Elles sont aussi nombreuses que variées ! Qu’il s’agisse de capturer des bandits, de chasser des monstres ou de cueillir des plantes, il y aura toujours une annonce affichée dans l’un des nombreux bars du royaume. Dans la plupart des cas, il faudra apporter de l’aide à qui en a besoin mais, de temps à autre, on est sollicité pour des tâches moins avouables : vol, contrebande, trafics en tout genre… On accepte sans sourcilier car ces affrontements, comme tous les autres, se feront sous la supervision attentive d’un juge qui ne semble pas se préoccuper de savoir si l’on aide la veuve et l’orphelin ou si l’on détrousse l’honnête voyageur. Seul le respect des lois règlementant les combats l’intéresse et il n’hésitera d’ailleurs pas à manifester son approbation aux combattants les plus zélés ou à punir les moins attentifs. 

Si d’autres lois président à la destinée des habitants d’Ivalice, elles ne paraissent pas s’appliquer à nous, ni aux autres clans. Drôle de monde ! 

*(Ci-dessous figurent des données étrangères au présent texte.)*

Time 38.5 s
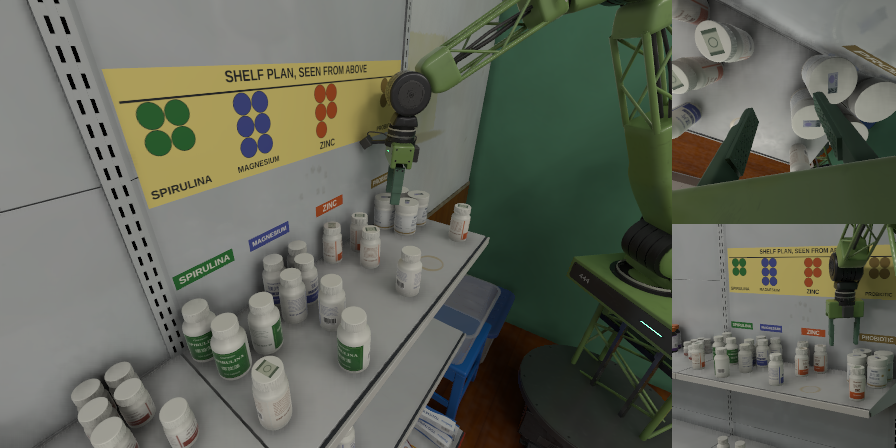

Les jours, les semaines puis les mois passent et j’observe avec attention ce jeune homme auquel je commence à m’attacher. Il a changé, c’est évident. Ivalice l’a changé. Il n’hésite plus, sur les conseils de Montblanc et guidé par ma main, à mener le clan au combat. Chaque jour, ou presque, il se rend au bar pour y capter les rumeurs et y accepter de nouveaux contrats. Notre clan s’illustre durant la guerre des clans, sa réputation grandit, sa zone d’influence s’accroît. Nos opérations couvrent désormais une belle partie du royaume d’Ivalice, même si certaines zones demeurent encore inaccessibles. 

Mais je le sais, au fond de lui, March aspire à rentrer. A chaque mission, à chaque découverte, il espère secrètement découvrir un moyen de rompre le sort qui l’enchaîne au monde fantastique d’Ivalice. Il aime pourtant ce royaume fantastique et la vie aventureuse qu’il y mène mais il a conscience qu’il n’y a pas d’avenir à se laisser enfermer dans un rêve ou dans un jeu. Un jour où l’autre, la réalité reprend ses droits et il faut être prêt à lui faire face. 

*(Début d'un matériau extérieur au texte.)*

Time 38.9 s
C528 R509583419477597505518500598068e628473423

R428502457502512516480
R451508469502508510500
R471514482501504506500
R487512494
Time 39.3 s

A l’occasion d’une banale mission de chasse aux bandits, au cœur de la forêt de Nubswood, March croise la route de Ritz. Ils se reconnaissent et, pour la première fois depuis son arrivée à Ivalice, March peut échanger quelques mots avec une amie de l’autre monde, son monde. Ritz non plus n’a pas oublié d’où elle vient mais, contrairement à March, elle ne songe pas à quitter le monde merveilleux d’Ivalice pour retrouver sa vie d’avant. Elle fait désormais partie d’un clan, et aux côtés de sa nouvelle amie, Sarah, une belle Viéra, elle chasse les primes. Ritz n’aidera pas March dans sa quête et les deux amis se séparent. Je sens la déception chez March mais, malgré tout, il est heureux d’avoir revu Ritz. Il n’est plus seul à Ivalice. 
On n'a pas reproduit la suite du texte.